Given the little we know about pricing for the BPO contract from the Navient complaint, one wonders whether borrower servicing will be impacted. In other words, will the awardees be forced to modify services in order to not lose money on the contract?
Another potential issue is the loss of institutional knowledge held by the major servicers that did not end up with a contract. There are more than 50 repayment programs out there. And they are quite complicated. Even when Congress discontinues a program, borrowers already in the program still continue with it. So, servicers must continue to honor those programs, plus learn to handle the new ones. This is not a trivial consideration. Nothing about federal student loan servicing is simple and straightforward.
So, what does all of this mean to federal student loan debt collectors?
Well, following the long saga of litigation over the large Private Collection Agency (PCA) solicitation that concluded almost exactly one year ago with FSA coming out the winner, the small PCAs were left holding the whole bag. Many wondered whether NextGen would be the death knell of PCAs altogether, as FSA implemented its “enhanced servicing” plan primarily using loan servicers (like Navient) rather than PCAs.
The small PCAs received a 5-year contract extension in September 2019, so that ends in 2024. I suspect FSA will issue a new solicitation for small PCAs in 2022 or 2023 so that they are covered going forward.
Given the numerous restarts of NextGen, it’s unclear what the need will or won’t be by 2024. Under the best of circumstances, a systems project of this magnitude takes several years to complete. FSA had expected to be up and running in just two.
Also, if the November election brings significant change to Congress and/or the Administration, this could also bring a new approach to federal student loan servicing. For one, we know that Democrats have an interest in at least some form of student debt forgiveness.
Another also is that a “CARES Act 2” may potentially include an extension on federal student loan payment forbearance (the current forbearance expires September 30, 2020).
The CARES Act also prohibited Private Collection Agencies from sending collection letters or making outbound collection calls to defaulted federal student loan borrowers, which means PCAs may not reach out to borrowers to inform them of programs (like Income-Driven Repayment) and opportunities (like the ability to have $0 payments through September 30th count towards fulfilling repayment program requirements).

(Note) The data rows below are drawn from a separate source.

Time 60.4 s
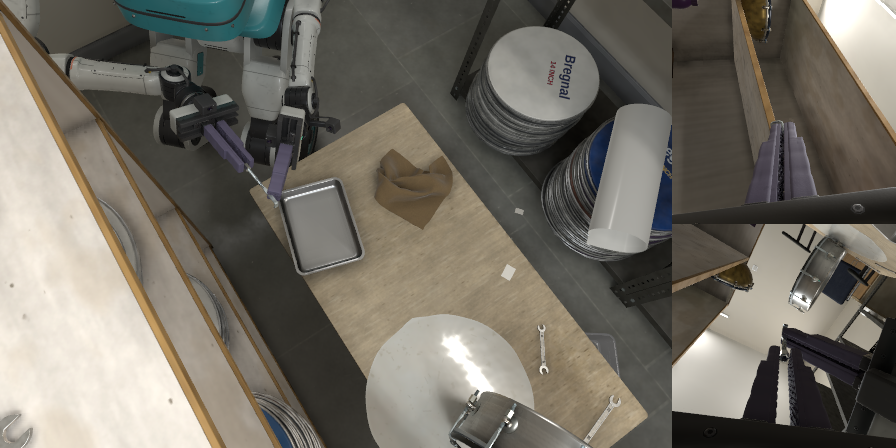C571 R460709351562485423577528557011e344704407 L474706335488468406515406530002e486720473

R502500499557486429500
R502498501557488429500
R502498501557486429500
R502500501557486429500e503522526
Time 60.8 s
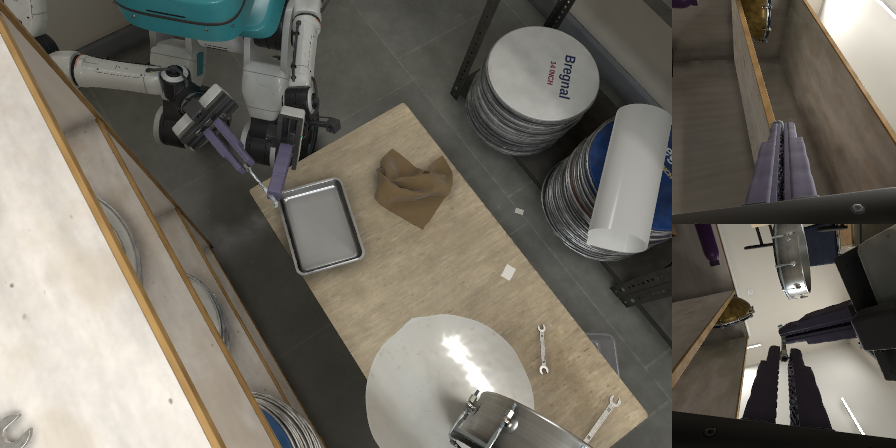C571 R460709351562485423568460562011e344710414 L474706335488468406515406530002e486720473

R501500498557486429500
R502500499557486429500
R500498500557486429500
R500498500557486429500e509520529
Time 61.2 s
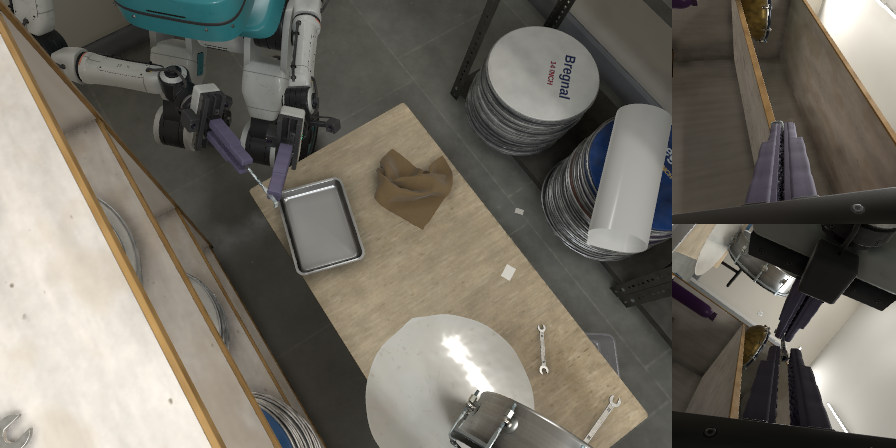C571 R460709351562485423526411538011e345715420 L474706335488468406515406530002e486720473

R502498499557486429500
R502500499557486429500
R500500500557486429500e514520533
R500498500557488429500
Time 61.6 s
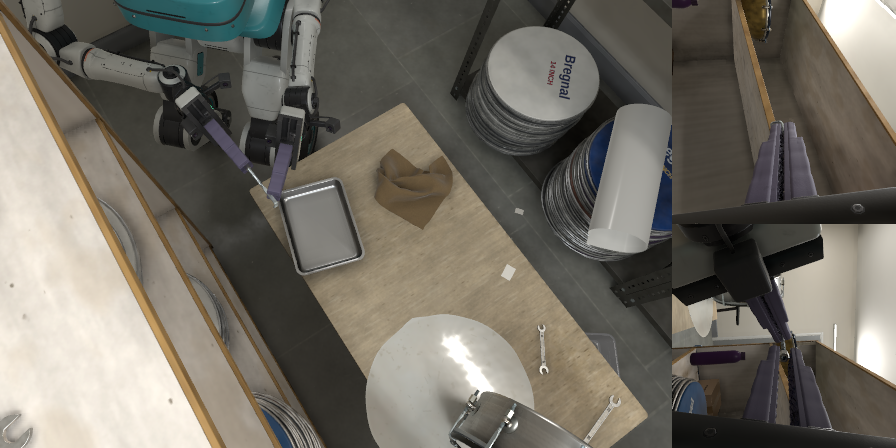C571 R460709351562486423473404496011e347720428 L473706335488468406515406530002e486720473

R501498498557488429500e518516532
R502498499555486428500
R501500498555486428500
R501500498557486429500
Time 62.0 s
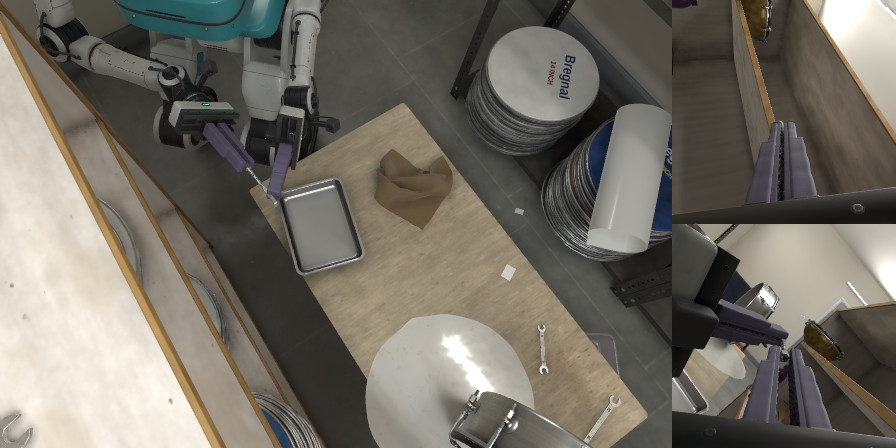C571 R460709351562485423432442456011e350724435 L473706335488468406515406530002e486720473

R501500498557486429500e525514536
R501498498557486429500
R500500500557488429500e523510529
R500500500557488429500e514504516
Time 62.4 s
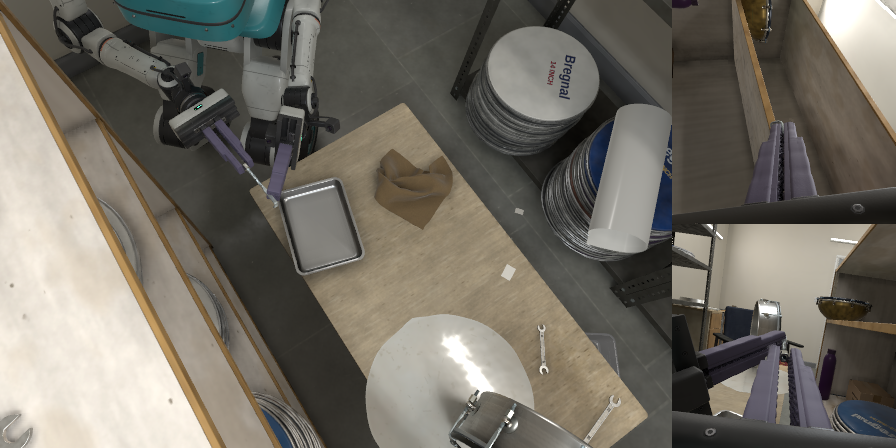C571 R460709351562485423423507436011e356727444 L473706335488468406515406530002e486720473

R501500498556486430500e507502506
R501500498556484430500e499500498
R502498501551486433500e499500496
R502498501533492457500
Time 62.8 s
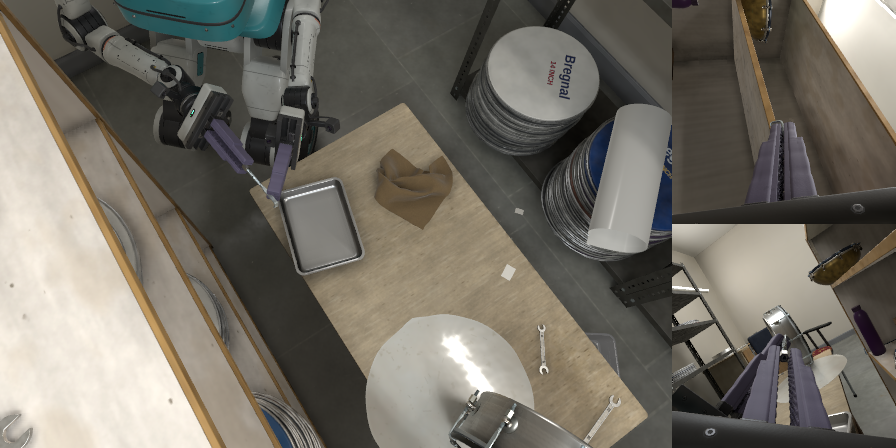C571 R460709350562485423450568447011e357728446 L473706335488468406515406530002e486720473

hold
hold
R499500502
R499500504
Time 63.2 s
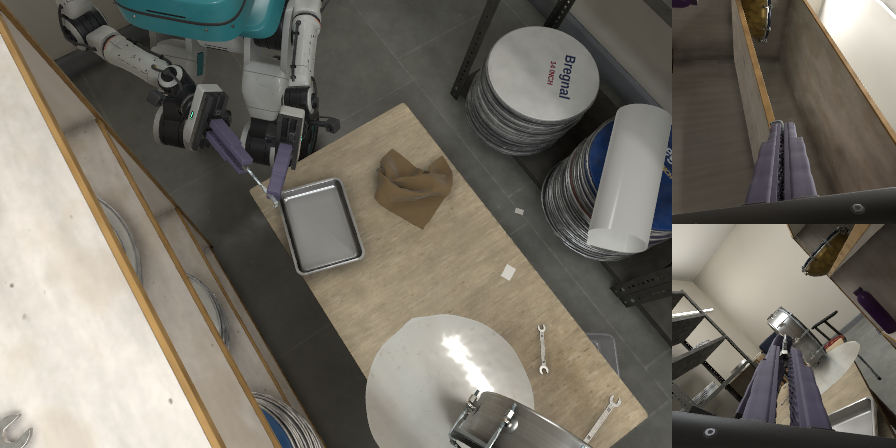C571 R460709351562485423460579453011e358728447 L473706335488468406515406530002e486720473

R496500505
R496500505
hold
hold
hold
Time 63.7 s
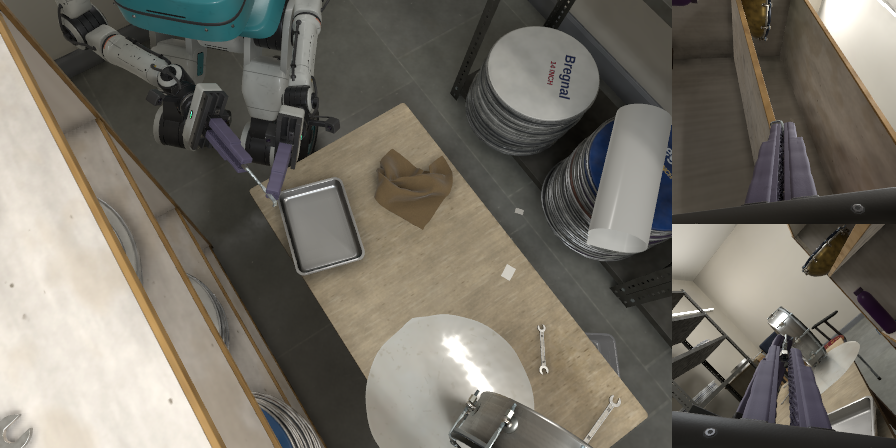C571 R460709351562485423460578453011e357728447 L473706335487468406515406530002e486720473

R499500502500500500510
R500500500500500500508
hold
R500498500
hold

The only way a borrower could learn about them is if they happen to read the FAQs on the Federal Student Aid website.
So, many of these small agencies are hanging on by a thread. They aren’t receiving new accounts. They’ve stopped nearly all outbound contact. They likely won’t receive new accounts for a while because of the forbearance on accounts not in default. Yet they are expected to remain ready to go indefinitely. These are not simple call center jobs to fill. They are complex roles requiring extensive training (remember the 50 repayment programs?). You can’t just turn the spigot on and off and expect the water to be clean and the flow to be strong.